Contrasting the somber elegance of the monument, what stands out most notably on the procession towards the tip of Roosevelt Island is the monumental, bright red, Pepsi-Cola sign, hovering over the waters. In the midst of the serenity of the experience—albeit its deeply tormenting ideals put forth by words that were never lived by—and the surprising silence of such spaces, nothing screams louder than the icon for U.S. consumerist culture. As the viewer gazes at these words “freedom from want…everywhere in the world,” the Pepsi-Cola sign manages to remain in the field of vision. As you ponder these four freedoms, with Manhattan and the United Nations Building to your back, you can’t help but crave a soft drink.
Monuments are, of course, just that: inanimate physical spaces.
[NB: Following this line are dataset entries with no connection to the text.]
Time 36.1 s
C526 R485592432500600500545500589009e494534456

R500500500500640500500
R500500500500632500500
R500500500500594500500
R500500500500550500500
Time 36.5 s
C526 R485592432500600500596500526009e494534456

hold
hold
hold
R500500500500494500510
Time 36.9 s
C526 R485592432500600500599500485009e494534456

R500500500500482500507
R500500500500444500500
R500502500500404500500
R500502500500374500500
Places subject to our gaze. Immovable and static. Surfaces on which snow lands and pigeons defecate. It is we who inject them with meaning. What we choose to commemorate as a people says as much about us as the moment or person we are attempting to commemorate. We see ourselves reflected in whatever shape the stone is in, whatever words carved on its surface. It is easy to wish upon yourself such histories, to think that they could, for a fraction of a second, belong to you. But, more often than not, they don’t. They belong to other times, a specific moment from the past, and other people. If the function of a memorial is to remind us of certain core values, one can’t help but wonder whose interests those values serve. Are they moral? Are they national? And how is it that those two distinct categories merge and blend within us when beholden to the constructed space of a monument? Memorials are not like other spaces. They’re constructed to serve a function: remembering, connecting, and then projecting. They are inherently linked to a certain idea of temporality: that of constructing the past into the present for the future.
In the process of remembering, are we forgetting to practice these core values? Are we accepting the neatly packaged idea of a past that perhaps should be more questioned? Are we exonerating individuals and institutions that should instead be held accountable? Are we comforted by the fact that such ideals are carved in stone, that they will always be there, and thus we need not deal with them or make them a reality? The first thing I was taught about history as a child growing up in the Middle East was that we are doomed to repeat it. Our past evades us, and any study of history will reveal that, for the most part, we fail to learn from our past mistakes. The four freedoms described by Roosevelt remain, till today, abstract ideas for the majority of the world’s population.